UAMS Awarded $3.8 Million for National Research Center To Study Effectiveness of Digital Health in Rural Health Care

By Ben Boulden

The grant awards were announced Aug. 20 by U.S. Department of Health and Human Services Deputy Secretary Eric Hargan at a news conference at the state Capitol.

“COVID-19 has limited many of our normal activities, such as visiting a doctor,” said Gov. Asa Hutchinson. “The internet and access to it has enabled many Arkansans to make virtual visits to a physician. This grant will help us to identify the best ways to deliver health care virtually and affordably across the state.”

The center will investigate how digital health practices affect patient outcomes and rural hospital profitability to inform rural hospitals about how best to use digital health in patient care.

“UAMS has been a national leader in digital health,” said UAMS Chancellor Cam Patterson, M.D., MBA. “The scope of this grant, which will fund research looking at data about digital health in other states also, is a recognition of what we have achieved so far. This digital health-focused research center is a natural fit with our Institute for Digital Health & Innovation. It will help us to continue that national leadership and demonstrate that we’ve earned it.”

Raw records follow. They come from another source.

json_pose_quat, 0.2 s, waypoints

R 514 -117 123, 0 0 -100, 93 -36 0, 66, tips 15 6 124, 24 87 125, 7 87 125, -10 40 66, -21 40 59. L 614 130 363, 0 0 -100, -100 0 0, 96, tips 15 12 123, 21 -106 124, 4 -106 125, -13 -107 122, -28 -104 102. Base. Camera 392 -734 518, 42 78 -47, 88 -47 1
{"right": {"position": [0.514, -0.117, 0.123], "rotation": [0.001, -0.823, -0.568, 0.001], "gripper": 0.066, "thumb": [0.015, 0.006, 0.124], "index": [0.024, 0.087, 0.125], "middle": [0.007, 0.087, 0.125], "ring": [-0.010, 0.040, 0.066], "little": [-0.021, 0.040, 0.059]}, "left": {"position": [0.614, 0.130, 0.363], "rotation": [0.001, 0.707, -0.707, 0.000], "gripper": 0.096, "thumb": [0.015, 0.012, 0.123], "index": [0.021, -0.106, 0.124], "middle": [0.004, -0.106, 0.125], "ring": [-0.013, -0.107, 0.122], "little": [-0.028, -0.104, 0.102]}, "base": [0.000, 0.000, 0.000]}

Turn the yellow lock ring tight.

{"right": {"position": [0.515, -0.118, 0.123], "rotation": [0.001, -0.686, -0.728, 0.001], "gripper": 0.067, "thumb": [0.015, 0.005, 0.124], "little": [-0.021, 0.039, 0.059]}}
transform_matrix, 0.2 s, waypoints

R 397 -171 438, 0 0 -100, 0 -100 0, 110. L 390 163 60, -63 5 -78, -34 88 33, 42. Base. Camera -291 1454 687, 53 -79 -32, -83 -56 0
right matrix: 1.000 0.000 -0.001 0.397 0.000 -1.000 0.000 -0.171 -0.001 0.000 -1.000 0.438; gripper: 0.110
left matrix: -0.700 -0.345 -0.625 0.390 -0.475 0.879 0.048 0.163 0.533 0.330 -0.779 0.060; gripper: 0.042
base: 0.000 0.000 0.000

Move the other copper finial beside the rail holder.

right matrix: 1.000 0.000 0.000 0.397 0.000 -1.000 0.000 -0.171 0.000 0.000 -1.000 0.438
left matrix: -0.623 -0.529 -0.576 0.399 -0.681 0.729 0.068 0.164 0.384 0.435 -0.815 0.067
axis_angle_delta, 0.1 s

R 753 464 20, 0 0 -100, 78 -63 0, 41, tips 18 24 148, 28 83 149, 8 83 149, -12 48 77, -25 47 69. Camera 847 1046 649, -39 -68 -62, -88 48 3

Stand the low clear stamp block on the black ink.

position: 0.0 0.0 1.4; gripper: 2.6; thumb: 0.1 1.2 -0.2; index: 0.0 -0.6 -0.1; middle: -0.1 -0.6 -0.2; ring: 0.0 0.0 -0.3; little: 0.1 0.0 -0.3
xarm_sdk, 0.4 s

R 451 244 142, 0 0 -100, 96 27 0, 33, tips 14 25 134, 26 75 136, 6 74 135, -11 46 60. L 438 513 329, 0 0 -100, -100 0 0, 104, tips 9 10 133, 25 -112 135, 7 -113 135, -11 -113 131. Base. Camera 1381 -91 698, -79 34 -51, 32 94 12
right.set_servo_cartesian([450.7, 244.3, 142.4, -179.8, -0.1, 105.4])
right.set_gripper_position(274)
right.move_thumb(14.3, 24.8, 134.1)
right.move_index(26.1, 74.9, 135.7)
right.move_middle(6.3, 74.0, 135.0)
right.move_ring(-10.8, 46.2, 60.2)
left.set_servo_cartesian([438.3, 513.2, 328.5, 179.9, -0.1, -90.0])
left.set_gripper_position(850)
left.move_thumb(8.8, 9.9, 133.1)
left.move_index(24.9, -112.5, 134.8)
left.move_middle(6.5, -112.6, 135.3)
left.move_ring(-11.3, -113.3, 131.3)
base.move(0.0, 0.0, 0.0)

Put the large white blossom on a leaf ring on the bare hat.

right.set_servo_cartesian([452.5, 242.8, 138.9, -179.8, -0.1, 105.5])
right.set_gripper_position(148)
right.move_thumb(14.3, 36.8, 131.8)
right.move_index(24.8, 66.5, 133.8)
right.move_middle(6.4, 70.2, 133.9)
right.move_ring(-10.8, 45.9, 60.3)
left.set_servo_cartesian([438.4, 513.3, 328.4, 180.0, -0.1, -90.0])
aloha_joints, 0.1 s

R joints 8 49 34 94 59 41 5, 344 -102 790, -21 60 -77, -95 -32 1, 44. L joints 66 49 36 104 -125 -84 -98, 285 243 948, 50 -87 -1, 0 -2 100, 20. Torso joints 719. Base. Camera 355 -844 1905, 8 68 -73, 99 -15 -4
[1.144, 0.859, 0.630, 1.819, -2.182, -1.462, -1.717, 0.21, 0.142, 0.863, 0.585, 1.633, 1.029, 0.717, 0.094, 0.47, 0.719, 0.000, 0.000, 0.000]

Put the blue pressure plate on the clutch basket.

Digital health has been a particular focus of Patterson since he joined UAMS in June 2018. The Institute for Digital Health & Innovation was established in early 2019.

“The data collected and our analyses will help inform policymakers and providers making decisions about rural health care across the country,” said Joseph Sanford, M.D., the institute’s interim director. “This grant has the potential to bring needed digital health support to rural hospitals and the communities that depend on them.”

Each year the project team will evaluate a different set of research areas. In the first year, it will:

  • Assess how federal reimbursement policy for digital health remote patient monitoring affects hospital readmissions, lengths of stay and total annual health care costs.
  • Review how obstetric digital health services are used, what their outcomes are and how spending on it differs by comparing two groups — high-risk pregnant women who receive digital health prenatal care and high-risk pregnant women who don’t.
  • Analyze the budget impact of a digital health program in addressing behavioral health needs in rural areas and the affordability of implementing it at other academic medical centers nationwide.
  • Evaluate different models of delivering digital health stroke care and their impact on clinical outcomes and the quality of care.
  • Study whether rural hospitals using digital health are more profitable than those that don’t use it.

“What we discover about the effectiveness of digital health in addressing these issues will help legislators and other policymakers focus funding where it can be of the most use in helping rural hospitals and their patients,” said Hari Eswaran, Ph.D., the institute’s director of research.

In its research, the center will work in collaboration with the university’s College of Medicine, College of Pharmacy and College of Public Health.